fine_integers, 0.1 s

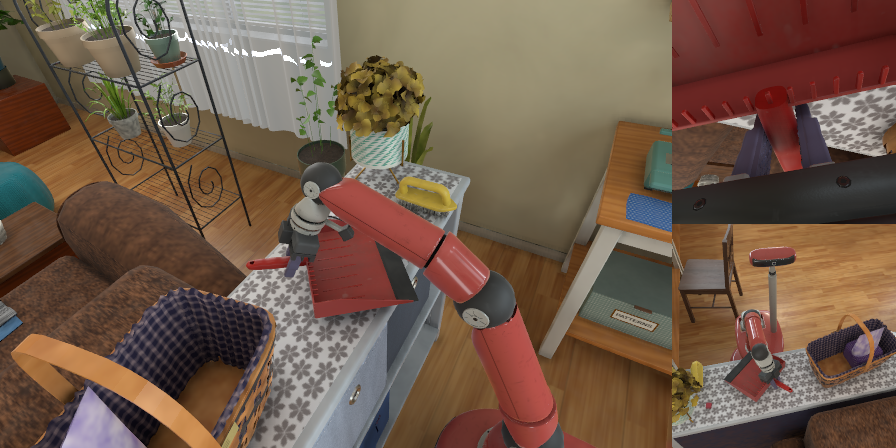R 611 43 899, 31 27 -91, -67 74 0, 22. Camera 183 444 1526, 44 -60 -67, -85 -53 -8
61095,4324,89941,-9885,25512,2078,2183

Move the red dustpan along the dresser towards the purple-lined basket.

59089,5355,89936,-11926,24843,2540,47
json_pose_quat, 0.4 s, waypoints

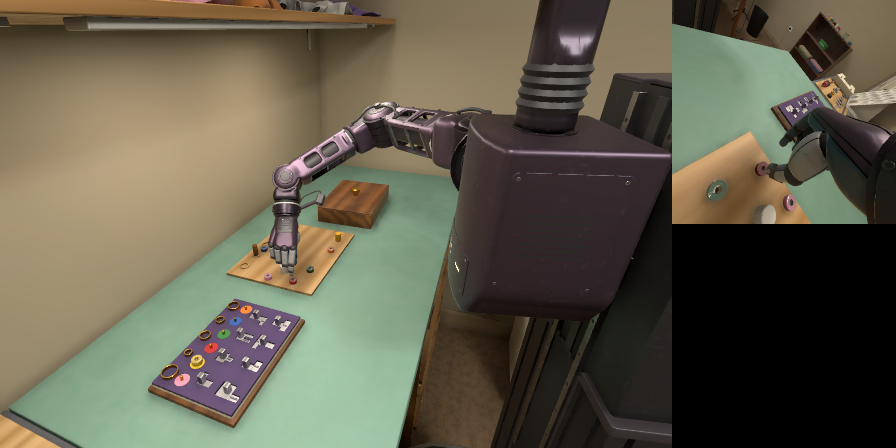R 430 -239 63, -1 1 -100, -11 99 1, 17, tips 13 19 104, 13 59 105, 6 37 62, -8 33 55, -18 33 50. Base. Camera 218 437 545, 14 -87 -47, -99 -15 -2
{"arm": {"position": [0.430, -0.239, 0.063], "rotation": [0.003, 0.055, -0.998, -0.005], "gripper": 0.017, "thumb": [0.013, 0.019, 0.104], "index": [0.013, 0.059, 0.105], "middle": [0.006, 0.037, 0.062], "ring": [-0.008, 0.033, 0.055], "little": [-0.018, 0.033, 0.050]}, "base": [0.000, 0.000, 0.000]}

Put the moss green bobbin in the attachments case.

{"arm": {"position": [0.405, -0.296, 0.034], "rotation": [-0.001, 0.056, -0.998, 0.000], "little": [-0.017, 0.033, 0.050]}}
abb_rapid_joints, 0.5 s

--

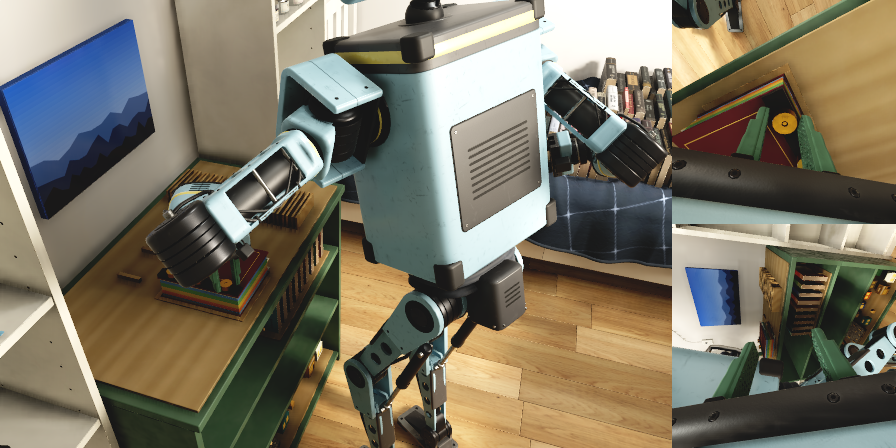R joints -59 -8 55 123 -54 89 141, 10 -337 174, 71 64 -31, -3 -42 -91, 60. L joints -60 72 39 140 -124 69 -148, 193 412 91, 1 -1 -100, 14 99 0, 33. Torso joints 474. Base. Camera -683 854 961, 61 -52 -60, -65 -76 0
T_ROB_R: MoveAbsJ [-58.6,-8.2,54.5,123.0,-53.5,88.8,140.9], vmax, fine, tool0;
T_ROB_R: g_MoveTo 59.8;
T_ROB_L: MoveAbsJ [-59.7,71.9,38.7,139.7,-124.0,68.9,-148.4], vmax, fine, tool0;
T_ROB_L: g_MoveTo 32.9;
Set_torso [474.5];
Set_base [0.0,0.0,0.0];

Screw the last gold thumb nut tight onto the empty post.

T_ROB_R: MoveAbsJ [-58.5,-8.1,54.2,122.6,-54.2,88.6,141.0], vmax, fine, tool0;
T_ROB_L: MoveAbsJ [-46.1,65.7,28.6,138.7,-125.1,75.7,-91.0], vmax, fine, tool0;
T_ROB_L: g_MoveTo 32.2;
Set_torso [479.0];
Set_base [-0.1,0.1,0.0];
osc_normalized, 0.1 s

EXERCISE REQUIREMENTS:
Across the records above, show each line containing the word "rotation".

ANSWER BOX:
{"arm": {"position": [0.430, -0.239, 0.063], "rotation": [0.003, 0.055, -0.998, -0.005], "gripper": 0.017, "thumb": [0.013, 0.019, 0.104], "index": [0.013, 0.059, 0.105], "middle": [0.006, 0.037, 0.062], "ring": [-0.008, 0.033, 0.055], "little": [-0.018, 0.033, 0.050]}, "base": [0.000, 0.000, 0.000]}
{"arm": {"position": [0.405, -0.296, 0.034], "rotation": [-0.001, 0.056, -0.998, 0.000], "little": [-0.017, 0.033, 0.050]}}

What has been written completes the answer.